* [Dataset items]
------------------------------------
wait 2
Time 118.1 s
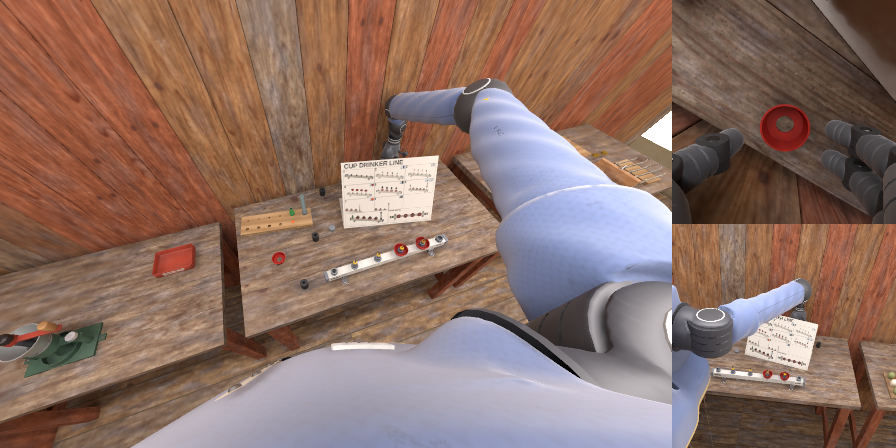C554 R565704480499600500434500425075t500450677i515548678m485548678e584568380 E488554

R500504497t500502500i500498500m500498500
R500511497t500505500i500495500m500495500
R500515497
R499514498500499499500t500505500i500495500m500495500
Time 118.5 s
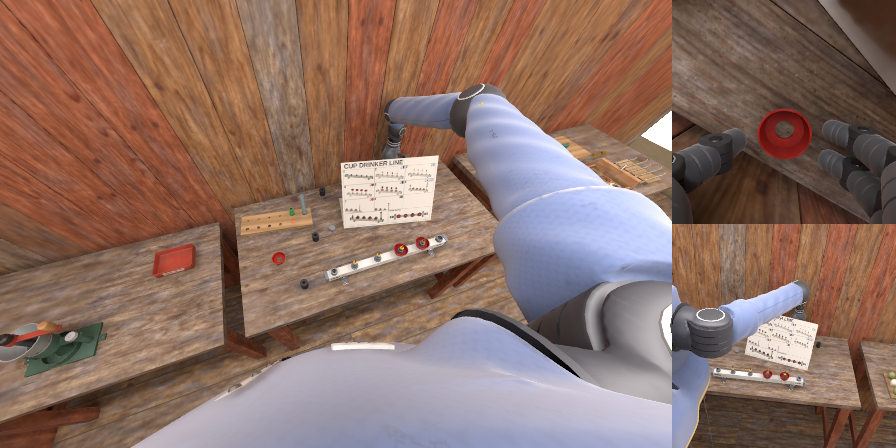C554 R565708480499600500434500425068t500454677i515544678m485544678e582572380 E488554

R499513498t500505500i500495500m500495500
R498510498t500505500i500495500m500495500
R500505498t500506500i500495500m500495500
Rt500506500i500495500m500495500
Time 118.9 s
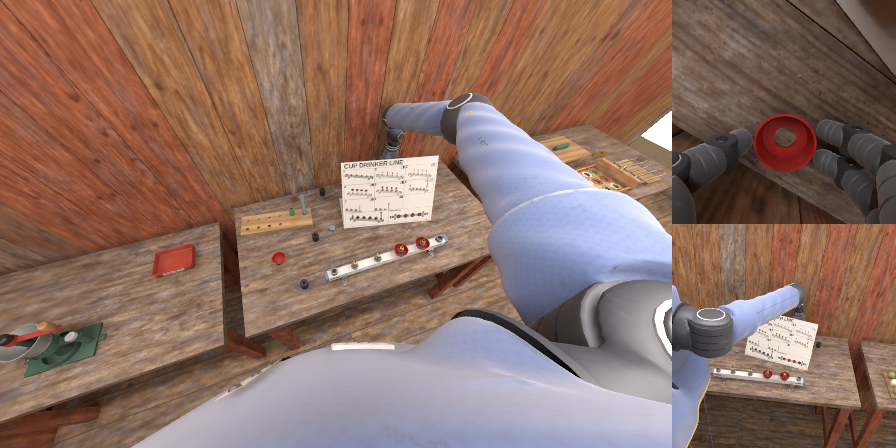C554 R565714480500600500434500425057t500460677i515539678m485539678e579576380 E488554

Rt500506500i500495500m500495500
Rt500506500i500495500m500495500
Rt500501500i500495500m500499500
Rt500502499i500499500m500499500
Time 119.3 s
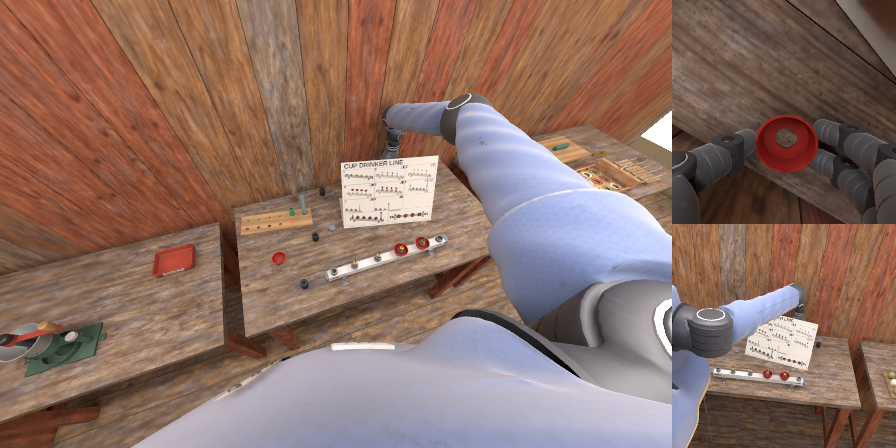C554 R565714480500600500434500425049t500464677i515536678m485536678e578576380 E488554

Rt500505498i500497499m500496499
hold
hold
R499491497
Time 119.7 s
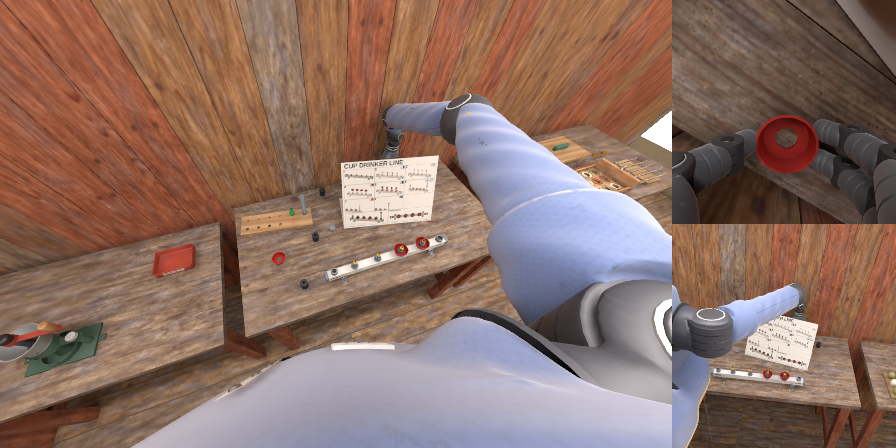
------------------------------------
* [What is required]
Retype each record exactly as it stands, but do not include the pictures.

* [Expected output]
wait 2
Time 118.1 s
C554 R565704480499600500434500425075t500450677i515548678m485548678e584568380 E488554

R500504497t500502500i500498500m500498500
R500511497t500505500i500495500m500495500
R500515497
R499514498500499499500t500505500i500495500m500495500
Time 118.5 s
C554 R565708480499600500434500425068t500454677i515544678m485544678e582572380 E488554

R499513498t500505500i500495500m500495500
R498510498t500505500i500495500m500495500
R500505498t500506500i500495500m500495500
Rt500506500i500495500m500495500
Time 118.9 s
C554 R565714480500600500434500425057t500460677i515539678m485539678e579576380 E488554

Rt500506500i500495500m500495500
Rt500506500i500495500m500495500
Rt500501500i500495500m500499500
Rt500502499i500499500m500499500
Time 119.3 s
C554 R565714480500600500434500425049t500464677i515536678m485536678e578576380 E488554

Rt500505498i500497499m500496499
hold
hold
R499491497
Time 119.7 s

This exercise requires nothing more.